Gravity maybe? also he said that the water molecules move by capillary action so maybe it’ll work like a straw?

@@joelpivetta4421 This is a circular argument though, isn't it? Could it be that the graphene has a relatively lower Helmholtz free energy barrier (assuming volume and temperature remain more or less constant in the system) compared to the 'normal' filter? This would still require the same amount of energy in the end, right? Perhaps the energy requirement difference stems from the pace at which desalination should occur? In either case the desalinated state should be about equally entropically unfavourable. It doesn't make sense to me that the difference arises because it takes less energy for the water molecules to be desolvated, as at the other side of the filter this same amount of energy is spent again for resolvation/reforming the hydrogen bonds. Except that the overall reduced energy barrier would accelerate the process. Maybe anti-fouling properties of the graphene membrane also differ from traditional filtration membranes? Blegh my thermodynamics is rusty.

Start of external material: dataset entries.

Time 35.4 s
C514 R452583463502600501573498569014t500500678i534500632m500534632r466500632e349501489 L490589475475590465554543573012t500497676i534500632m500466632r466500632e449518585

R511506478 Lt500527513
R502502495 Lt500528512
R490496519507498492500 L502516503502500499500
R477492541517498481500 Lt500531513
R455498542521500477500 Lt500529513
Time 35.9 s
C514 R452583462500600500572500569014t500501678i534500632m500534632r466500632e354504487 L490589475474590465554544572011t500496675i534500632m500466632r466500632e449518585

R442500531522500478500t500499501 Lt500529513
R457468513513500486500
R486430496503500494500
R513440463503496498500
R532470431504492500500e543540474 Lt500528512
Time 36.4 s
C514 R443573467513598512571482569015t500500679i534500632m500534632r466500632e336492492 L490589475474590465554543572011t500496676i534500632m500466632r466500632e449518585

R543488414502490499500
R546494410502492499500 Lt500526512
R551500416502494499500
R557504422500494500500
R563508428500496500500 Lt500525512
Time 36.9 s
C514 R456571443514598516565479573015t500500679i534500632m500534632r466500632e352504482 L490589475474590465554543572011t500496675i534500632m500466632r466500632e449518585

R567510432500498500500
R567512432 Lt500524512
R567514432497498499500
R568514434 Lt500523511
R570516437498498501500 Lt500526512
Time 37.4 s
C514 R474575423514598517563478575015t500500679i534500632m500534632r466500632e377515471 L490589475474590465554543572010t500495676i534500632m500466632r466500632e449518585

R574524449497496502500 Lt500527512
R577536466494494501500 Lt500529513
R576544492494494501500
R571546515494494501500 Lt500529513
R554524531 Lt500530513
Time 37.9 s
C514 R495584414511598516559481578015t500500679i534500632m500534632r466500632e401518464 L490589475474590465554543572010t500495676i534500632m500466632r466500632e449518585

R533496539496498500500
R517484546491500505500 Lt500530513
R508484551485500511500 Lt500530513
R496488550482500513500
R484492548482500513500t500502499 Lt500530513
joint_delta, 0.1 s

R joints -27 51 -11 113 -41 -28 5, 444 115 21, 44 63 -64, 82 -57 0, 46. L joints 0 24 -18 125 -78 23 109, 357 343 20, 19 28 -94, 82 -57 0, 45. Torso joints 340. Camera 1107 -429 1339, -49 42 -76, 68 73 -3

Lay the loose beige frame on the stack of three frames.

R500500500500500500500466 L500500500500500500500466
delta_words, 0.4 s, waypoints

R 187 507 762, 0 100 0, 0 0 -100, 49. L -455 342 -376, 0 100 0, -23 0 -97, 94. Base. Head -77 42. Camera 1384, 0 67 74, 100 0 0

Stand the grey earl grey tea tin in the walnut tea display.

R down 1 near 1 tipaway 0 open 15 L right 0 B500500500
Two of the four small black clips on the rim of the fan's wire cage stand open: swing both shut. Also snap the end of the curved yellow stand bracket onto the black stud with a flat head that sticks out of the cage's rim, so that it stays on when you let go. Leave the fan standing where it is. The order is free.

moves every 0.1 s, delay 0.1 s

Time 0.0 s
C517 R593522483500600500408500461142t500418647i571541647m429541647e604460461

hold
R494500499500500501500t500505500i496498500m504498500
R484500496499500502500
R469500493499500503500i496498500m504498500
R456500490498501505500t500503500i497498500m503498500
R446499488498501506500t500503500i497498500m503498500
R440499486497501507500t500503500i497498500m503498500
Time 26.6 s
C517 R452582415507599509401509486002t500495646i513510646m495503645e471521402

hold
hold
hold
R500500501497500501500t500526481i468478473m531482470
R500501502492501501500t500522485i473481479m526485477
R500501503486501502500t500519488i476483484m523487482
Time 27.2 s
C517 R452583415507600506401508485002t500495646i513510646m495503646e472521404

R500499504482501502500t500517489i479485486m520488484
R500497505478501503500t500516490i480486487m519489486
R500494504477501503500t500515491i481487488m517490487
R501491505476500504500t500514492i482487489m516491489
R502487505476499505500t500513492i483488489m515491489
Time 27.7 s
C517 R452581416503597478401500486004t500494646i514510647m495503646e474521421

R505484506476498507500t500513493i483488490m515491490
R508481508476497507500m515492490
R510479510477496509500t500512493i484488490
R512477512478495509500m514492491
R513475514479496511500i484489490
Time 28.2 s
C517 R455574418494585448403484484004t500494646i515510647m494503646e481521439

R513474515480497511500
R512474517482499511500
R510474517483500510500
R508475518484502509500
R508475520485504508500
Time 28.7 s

In desal plants, the slatless water is pumped away. Clear water has to be touching the membrane for it to have a chance to migrate to the salty side.

@@yay-cat Good guesses but I don't think that would explain it :). Gravity barely plays a role at the molecular scale. The thermal motion of molecules starts increasingly outweighing gravity as objects get smaller; thermal motion starts to become dominant at around 1 micron. Capillary action could work to the point where the pores are filled, but thereafter the capillary forces would act to keep the water inside so it would cancel out (although it may lower the total energy barriers to be traversed somehow).

Noted.

did you watch the video?

That's my question too. Gravity would be more than enough to pull it through and the same pump that pumps water in the tank in the video is the same pump for a vertical tank. Think we're being bamboozled with bullshit by the graphene group...🤣😉👍

He said in the video that the filtration operates through capillary action, which of course doesn’t require any external energy source.

Thanks for your comment. I was going to makes a similar comment about the fundamental, inescapable energy requirement, defined by thermodyamics. The static osmotic pressure of sea water is equivalent to 900 ft of water. Real systems need more to over come losses due to flow, increases in salt concentration in feed, and losses in pressured brine rejection. Technology advances can reduces these losses and are highly desireable. Misleadingly implying the engery barrier will go away is not helpful

thats what i thought. they showed it in the video, as if the water just naturally flows through and the salt just stays. like thats not how real physics work.

dont forget that each membrane unit is 1 atom thick and to make a large sheet of stacked planar pores you need an insane number of layers on the order of avogadros number.